On the other hand, when two methods are to be compared (e.g., a numerical modal analysis and an experimental one) through the correlation between their vibration modes for the validation and calibration of a numerical model, an appropriate approach corresponds to the comparison of experimental modal forms with numerical modal ones. In this sense, the MAC becomes an indispensable tool for such a validation, and its coefficient is obtained by Equation (4).

{MAC}_{(i, j)} = \frac{{| {ϕ_{i}^{r}}^{T} {ϕ_{j}^{c}} |}^{2}}{({ϕ_{i}^{r}}^{T} {ϕ_{i}^{r}}) ({ϕ_{j}^{c}}^{T} {ϕ_{j}^{c}})}

(4)

where

${ϕ_{i}^{r}}$ is the modal vector of the ith mode reference model;
${ϕ_{j}^{c}}$ is the modal vector of the jth mode calculated model.

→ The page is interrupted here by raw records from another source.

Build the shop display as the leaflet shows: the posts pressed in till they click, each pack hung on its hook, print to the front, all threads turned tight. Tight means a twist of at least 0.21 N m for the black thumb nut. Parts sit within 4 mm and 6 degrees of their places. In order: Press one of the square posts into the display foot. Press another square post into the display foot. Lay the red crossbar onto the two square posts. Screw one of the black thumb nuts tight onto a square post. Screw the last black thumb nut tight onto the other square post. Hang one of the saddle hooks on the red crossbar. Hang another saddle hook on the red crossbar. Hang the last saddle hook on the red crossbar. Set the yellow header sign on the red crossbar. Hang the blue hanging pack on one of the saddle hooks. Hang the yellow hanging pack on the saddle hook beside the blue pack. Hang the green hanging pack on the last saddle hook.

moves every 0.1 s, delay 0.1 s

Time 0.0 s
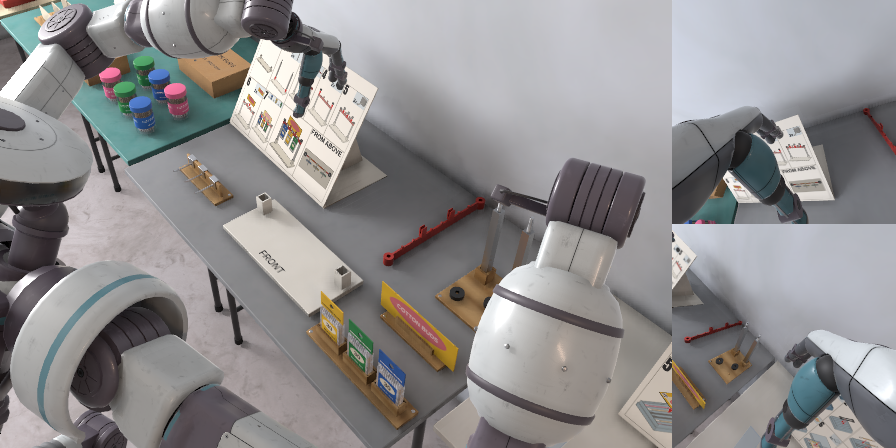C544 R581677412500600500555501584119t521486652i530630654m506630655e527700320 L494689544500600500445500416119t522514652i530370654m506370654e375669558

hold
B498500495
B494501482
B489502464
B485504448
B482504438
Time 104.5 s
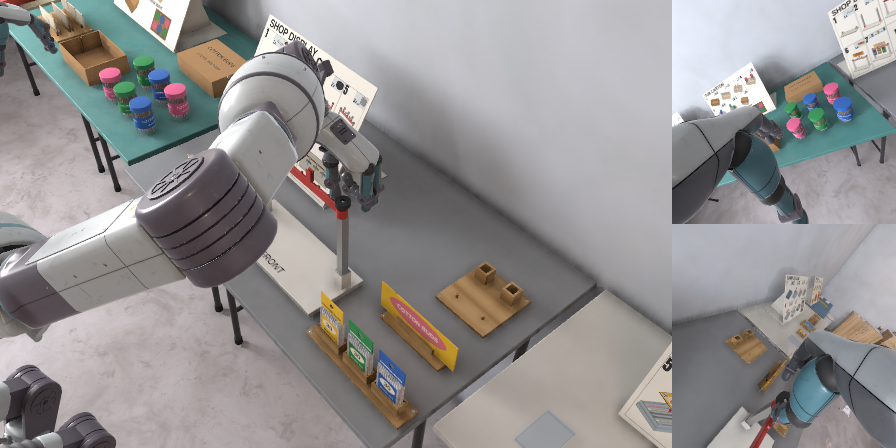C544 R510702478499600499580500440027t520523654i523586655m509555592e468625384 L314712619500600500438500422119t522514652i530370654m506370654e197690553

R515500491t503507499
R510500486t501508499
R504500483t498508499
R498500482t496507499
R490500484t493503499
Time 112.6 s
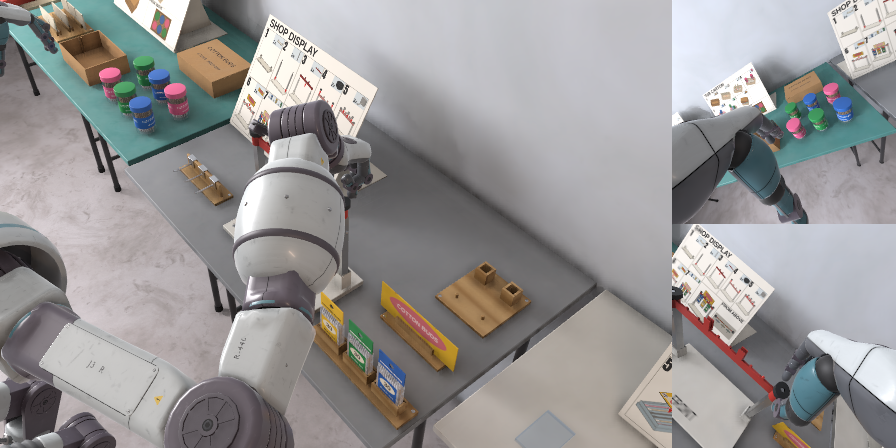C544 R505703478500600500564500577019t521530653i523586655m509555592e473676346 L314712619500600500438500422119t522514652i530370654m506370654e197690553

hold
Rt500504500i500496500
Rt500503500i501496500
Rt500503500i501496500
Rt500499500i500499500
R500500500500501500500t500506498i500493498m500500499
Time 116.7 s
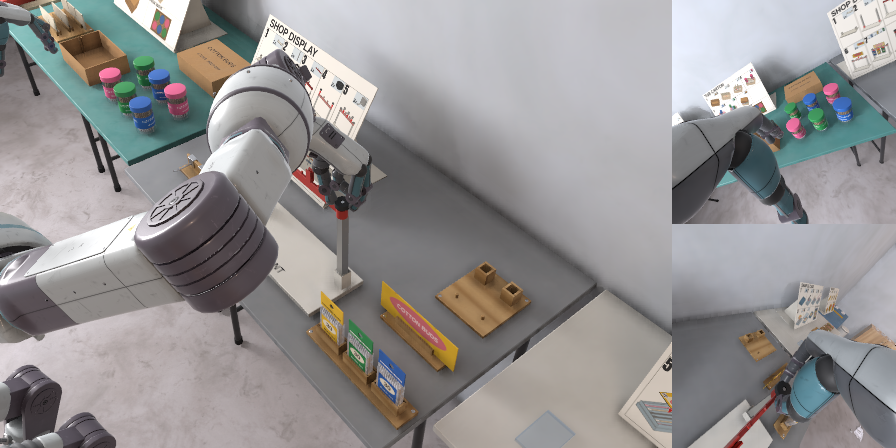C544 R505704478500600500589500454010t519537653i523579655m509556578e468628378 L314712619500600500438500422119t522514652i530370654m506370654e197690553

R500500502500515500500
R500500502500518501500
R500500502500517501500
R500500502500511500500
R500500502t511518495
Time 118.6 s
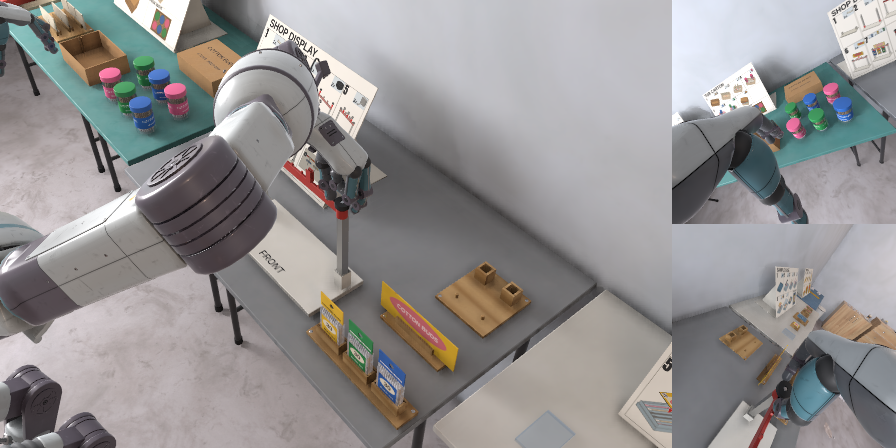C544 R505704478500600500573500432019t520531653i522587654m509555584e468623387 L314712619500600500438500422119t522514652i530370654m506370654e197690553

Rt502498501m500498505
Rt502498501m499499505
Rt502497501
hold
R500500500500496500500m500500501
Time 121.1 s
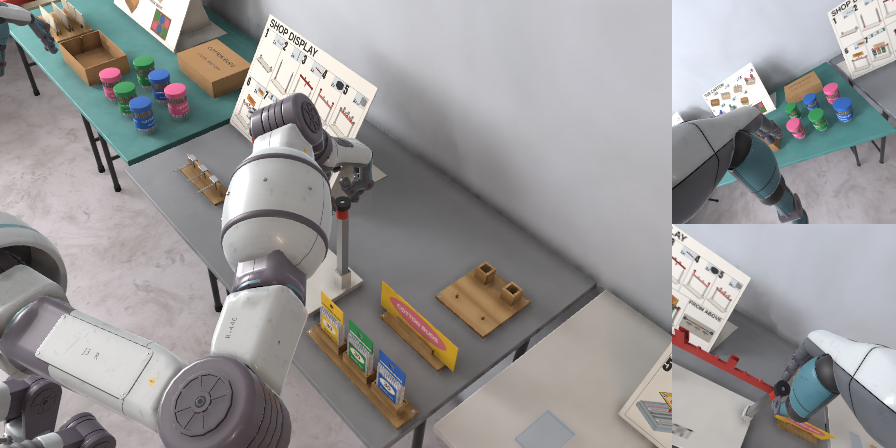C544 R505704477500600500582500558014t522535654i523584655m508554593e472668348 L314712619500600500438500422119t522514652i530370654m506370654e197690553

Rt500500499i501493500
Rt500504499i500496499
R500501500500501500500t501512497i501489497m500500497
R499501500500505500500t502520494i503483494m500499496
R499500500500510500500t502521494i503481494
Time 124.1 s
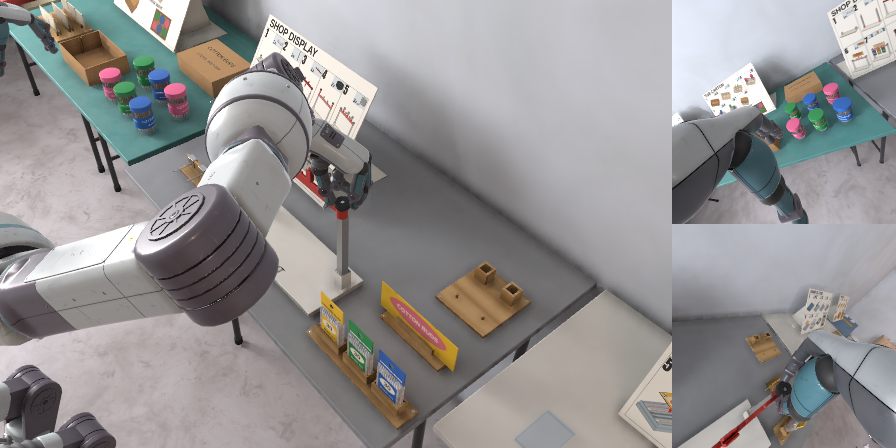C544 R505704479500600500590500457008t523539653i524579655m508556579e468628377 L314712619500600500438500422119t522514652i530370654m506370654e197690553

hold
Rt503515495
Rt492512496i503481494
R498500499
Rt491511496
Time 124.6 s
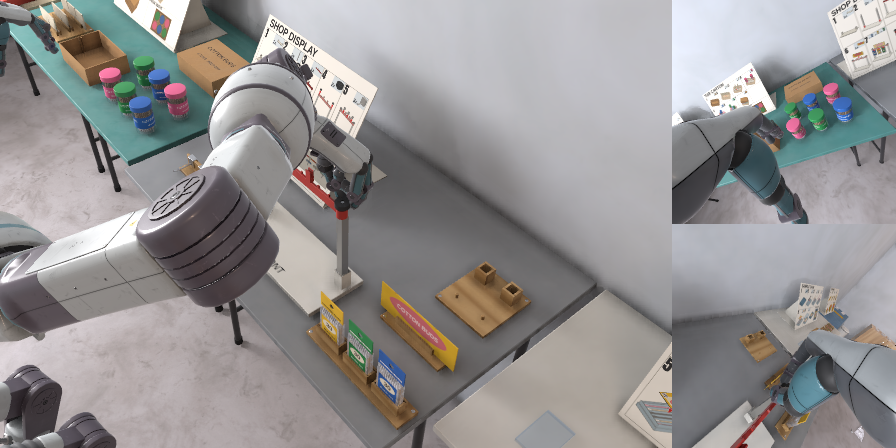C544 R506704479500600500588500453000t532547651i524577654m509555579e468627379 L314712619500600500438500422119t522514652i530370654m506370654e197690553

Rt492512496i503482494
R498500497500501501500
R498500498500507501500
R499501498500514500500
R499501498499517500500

The coefficient correlates the pairs of modal vectors, and its value ranges between 0 and 1. A coefficient equal to 1 indicates the modal vectors are identical and have a good correlation, whereas a 0 coefficient indicates they are orthogonal to each other, with no correlation.

However, a spatial dependence of the correlation parameters is observed in relation to the function of each degree of freedom (DF) individually called COMAC (coordinate modal assurance criterion). Woo and Vacca [21] correlated the degrees of freedom contained in two modal vectors, where one of them was the reference condition. COMAC indicates the contribution of each degree of freedom to the MAC values. Both COMAC and MAC values vary from 0 to 1, according to Equation (5).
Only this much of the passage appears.